21. Unfortunately, you will be hurt very deeply more than once in your life. But do not ever let it break you nor dim your light. The one thing that no one can EVER take from you is who you are at your core. Continue shining and being the amazing person you already are. Wake up each day and leverage the gifts God has given you to keep helping others. 

22. There will be dishonest, cruel, selfish people in this world. But there are many truly amazing people out there as well. And while it can be difficult to tell the difference between the two at times, be willing to be vulnerable and trust others. I know it’s risky, and yes it means some inevitable pain. Just know that it will be worth it someday. However, once someone shows you who they really are, believe them. Let God, Universe, and karma sort the rest out. 

23. Learn, and when necessary, relearn to trust your intuition. Let it be the powerful guide that God/Universe intended. When you feel yourself trying to justify ignoring it, take a step back and recenter. Then trust yourself, even if it means accepting something difficult or painful.

24. True, real love is unconditional. Your presence, however, is conditional. You teach others how to treat you based upon what you allow. Never condition others to take you for granted. Walk away and go where you are cherished.

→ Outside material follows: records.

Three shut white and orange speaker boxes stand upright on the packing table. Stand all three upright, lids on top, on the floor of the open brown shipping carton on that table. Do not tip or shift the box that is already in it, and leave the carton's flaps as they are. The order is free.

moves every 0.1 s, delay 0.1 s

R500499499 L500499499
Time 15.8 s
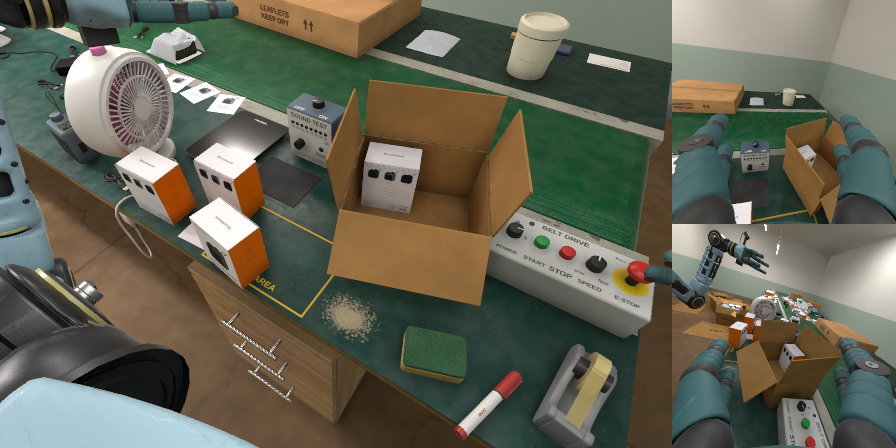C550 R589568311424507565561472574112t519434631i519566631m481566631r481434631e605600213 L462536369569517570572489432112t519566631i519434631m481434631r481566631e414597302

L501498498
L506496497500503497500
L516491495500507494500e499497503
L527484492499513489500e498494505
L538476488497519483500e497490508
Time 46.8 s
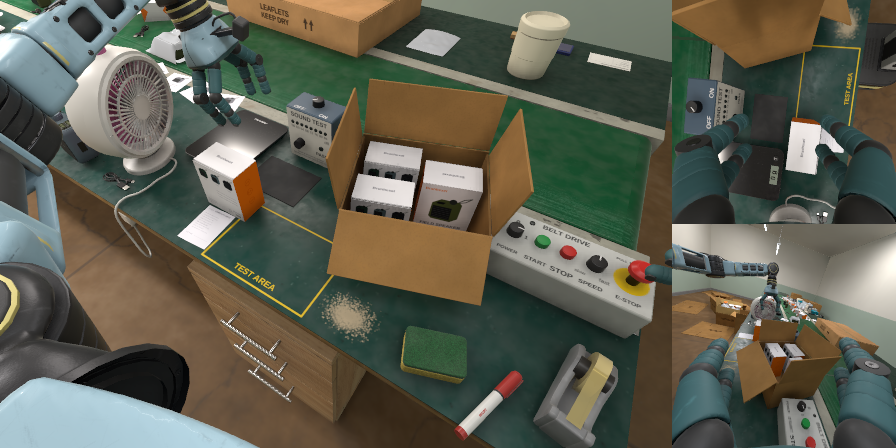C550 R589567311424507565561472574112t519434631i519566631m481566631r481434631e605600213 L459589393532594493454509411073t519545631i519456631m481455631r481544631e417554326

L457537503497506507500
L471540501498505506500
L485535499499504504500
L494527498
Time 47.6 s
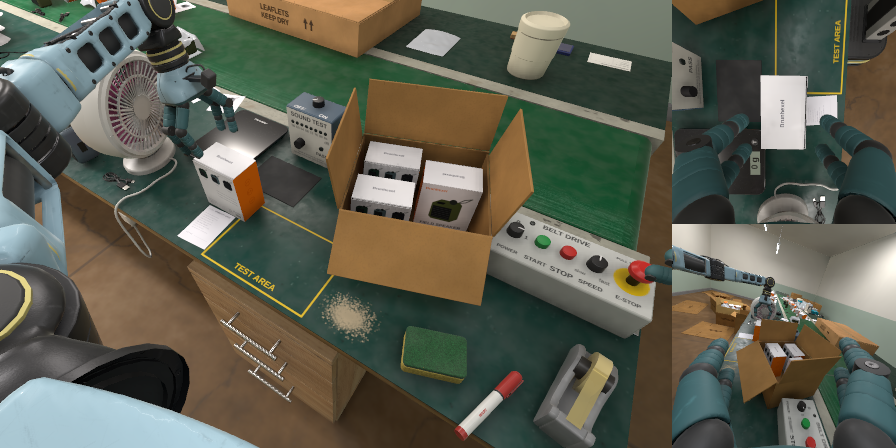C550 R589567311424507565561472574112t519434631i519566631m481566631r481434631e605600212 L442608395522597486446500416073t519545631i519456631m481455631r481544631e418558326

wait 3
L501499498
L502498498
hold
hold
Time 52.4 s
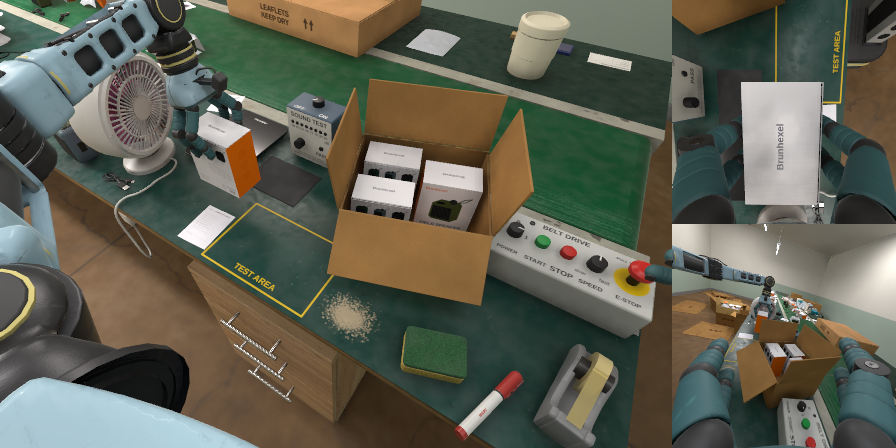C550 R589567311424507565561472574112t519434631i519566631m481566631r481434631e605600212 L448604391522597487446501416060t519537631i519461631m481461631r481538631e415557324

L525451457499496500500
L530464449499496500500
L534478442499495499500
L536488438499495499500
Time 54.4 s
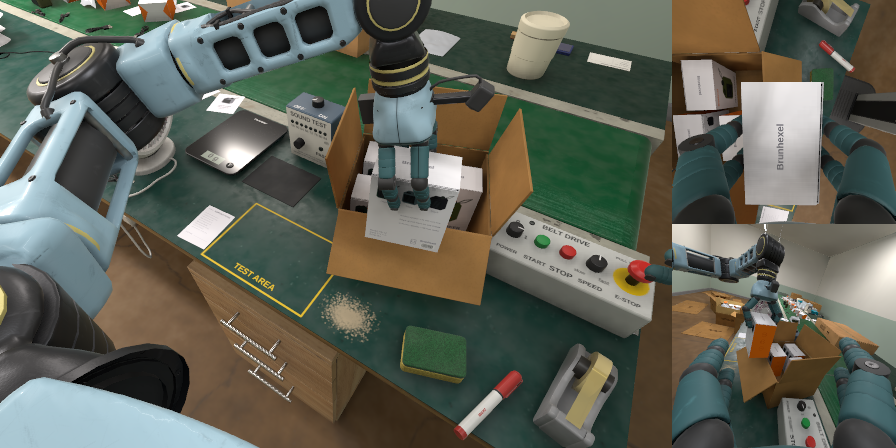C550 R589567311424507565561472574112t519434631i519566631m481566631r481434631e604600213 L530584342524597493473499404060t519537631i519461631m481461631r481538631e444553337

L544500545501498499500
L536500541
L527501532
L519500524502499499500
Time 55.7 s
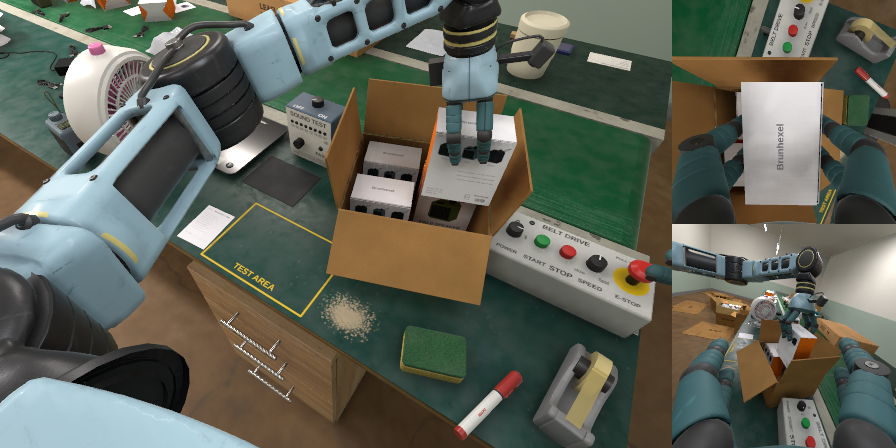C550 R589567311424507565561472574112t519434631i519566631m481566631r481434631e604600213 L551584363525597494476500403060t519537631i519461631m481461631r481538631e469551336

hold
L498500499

25. When you inevitably find yourself in the heartbreaking situation in which your love, priority, effort, and support are not reciprocated, please leave. Love yourself more in that moment, walk away, and do not look back. Your direction is forward. 

26. Although you will have your heart broken in life, love anyway. Love anyway. It would be a far bigger shame to never take that chance. Love hard and unapologetically.